Its a fill in the chart question so its not really a word for word one, i have all the values but this one. If i can provide anything else please tell me.
 
You need to describe the situation a bit more. You have the force on what? What is it doing?
 
Well its on a friction simulator online. I'm pushing on a unknown mass with 500N of applied force. The friction force comes out as 125N and the sum of the forces is 375N to the right direction. I am asked to find the mass and the weight of the object. I want to know the mass of the object which in turn will let me work out the weight with W=mg.

Thanks.
 
Drew552 said:
I'm pushing on a unknown mass with 500N of applied force.
OK. Across a horizontal surface?

Drew552 said:
The friction force comes out as 125N and the sum of the forces is 375N to the right direction.
So the only horizontal forces involved are the applied force and the friction?

Drew552 said:
I am asked to find the mass and the weight of the object.
Are you given any additional information? Such as the acceleration or the coefficient of friction?
 
Yes it is being pushed on an horizontal surface. And yes the only horizontal forces are the force and friction. No i am not given the acceleration but I am assuming it could possibly be 9.81 and it doesn't give me the coefficient of friction.
 
Drew552 said:
No i am not given the acceleration but I am assuming it could possibly be 9.81
That's the acceleration due to gravity. No reason to think the mass has that acceleration.
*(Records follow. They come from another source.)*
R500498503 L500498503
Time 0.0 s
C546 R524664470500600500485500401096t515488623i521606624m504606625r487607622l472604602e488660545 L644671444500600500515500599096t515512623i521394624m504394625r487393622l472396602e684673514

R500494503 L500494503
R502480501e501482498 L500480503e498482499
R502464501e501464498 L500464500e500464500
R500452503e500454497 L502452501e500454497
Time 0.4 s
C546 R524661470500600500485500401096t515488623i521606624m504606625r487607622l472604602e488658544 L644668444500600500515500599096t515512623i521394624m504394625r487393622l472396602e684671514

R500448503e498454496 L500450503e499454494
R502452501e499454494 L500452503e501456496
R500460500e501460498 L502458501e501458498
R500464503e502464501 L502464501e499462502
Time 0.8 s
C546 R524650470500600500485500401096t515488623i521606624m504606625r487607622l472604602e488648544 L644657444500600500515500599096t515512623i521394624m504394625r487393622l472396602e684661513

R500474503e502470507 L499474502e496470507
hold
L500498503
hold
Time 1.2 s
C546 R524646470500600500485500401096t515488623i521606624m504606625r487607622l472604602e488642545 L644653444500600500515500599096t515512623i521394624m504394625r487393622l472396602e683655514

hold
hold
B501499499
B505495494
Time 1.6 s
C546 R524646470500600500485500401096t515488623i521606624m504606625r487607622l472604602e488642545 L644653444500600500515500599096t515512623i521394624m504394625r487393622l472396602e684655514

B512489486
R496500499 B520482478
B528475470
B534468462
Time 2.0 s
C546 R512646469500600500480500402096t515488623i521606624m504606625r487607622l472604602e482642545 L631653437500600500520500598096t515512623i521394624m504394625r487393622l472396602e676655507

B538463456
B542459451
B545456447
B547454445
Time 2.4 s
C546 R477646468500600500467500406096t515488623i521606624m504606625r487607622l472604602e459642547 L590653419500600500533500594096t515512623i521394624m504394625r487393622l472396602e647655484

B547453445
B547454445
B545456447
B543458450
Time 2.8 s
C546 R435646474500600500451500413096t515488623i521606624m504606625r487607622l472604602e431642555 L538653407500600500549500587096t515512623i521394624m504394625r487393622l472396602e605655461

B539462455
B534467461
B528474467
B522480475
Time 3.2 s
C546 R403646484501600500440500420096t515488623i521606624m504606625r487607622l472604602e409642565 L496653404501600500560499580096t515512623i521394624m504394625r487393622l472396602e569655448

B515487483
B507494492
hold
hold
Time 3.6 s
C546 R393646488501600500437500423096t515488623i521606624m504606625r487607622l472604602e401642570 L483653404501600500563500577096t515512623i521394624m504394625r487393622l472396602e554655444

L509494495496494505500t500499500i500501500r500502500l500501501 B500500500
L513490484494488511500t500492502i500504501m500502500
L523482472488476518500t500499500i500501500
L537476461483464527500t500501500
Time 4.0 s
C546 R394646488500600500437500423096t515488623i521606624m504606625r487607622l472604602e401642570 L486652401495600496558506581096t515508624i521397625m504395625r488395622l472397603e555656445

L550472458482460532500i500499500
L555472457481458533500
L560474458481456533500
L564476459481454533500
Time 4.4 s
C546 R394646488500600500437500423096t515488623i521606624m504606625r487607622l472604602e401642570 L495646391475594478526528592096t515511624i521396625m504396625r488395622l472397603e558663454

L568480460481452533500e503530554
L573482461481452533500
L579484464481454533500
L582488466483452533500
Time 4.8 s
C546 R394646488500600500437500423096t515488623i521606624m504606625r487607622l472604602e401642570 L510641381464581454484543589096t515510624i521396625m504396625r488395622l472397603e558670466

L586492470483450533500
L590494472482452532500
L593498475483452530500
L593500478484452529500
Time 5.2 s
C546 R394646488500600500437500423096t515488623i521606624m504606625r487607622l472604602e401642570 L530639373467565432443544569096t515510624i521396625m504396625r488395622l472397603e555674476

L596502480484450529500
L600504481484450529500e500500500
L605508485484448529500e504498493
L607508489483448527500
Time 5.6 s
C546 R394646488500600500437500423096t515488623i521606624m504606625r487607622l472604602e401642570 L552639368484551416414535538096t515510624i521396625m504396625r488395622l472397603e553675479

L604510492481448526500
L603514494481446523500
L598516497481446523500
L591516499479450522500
I do not see that enough information has been given to solve the problem. Does the diagram or chart have any other info in it? Or a previous problem?
 
Am i allowed to attach a picture of the chart and also the picture of the simulator??
 
  • #10
Drew552 said:
Am i allowed to attach a picture of the chart and also the picture of the simulator??
Go ahead.
 
  • #11
.
 
  • #12
Simulator picture.PNG
Chart.PNG
 
  • #13
So you have plenty of other info! Hint: Use the data for the other masses to figure out the coefficient of friction. (In fact, if you understand the chart, you don't even need to calculate the coefficient. You can just read off the mass that you need.)
 
  • #14
I do? Well point taken then, thanks for the hint, ill try to to do my best at getting the answer but still unsure how to get the friction coefficient
 
  • #15
Hint: What's the basic relationship for kinetic friction that uses the coefficient of friction?
 
  • #16
F(kinetic)= u(coefficient) x F(normal)??
 
  • #17
Drew552 said:
F(kinetic)= u(coefficient) x F(normal)??
Exactly! And in these examples, what creates the normal force?
 
  • #18
a entity pushing against something thus making the kinetic energy?
 
  • #19
so if i had a 20N force pushing a against a box the normal force would equal 20N right?
 
  • #20
The normal force is the force pushing each mass against the surface. What is that force?
 
  • #21
The force is the 2 entities rubbing together?
 
  • #22
Drew552 said:
The force is the 2 entities rubbing together?
Sure, but what supplies that force? It's not the applied force, since that force is horizontal. Hint: What's the only vertical force acting on the masses?
 
  • #23
gravity?
 
  • #24
Drew552 said:
gravity?
Of course!

Now pick anyone of the masses and use the given data to figure out the coefficient of friction (which is a constant for this problem).
 
  • #25
so it would be 40=u+9.8 Assuming 40 is the mass
 
  • #26
so is the coefficient of friction constant over one horizontal surface no matter the mass?
 
  • #27
Drew552 said:
so is the coefficient of friction constant over one horizontal surface no matter the mass?
Yes, assume for this problem that the coefficient of friction is constant regardless of mass. (Meaning: Assume the masses are all the same material.)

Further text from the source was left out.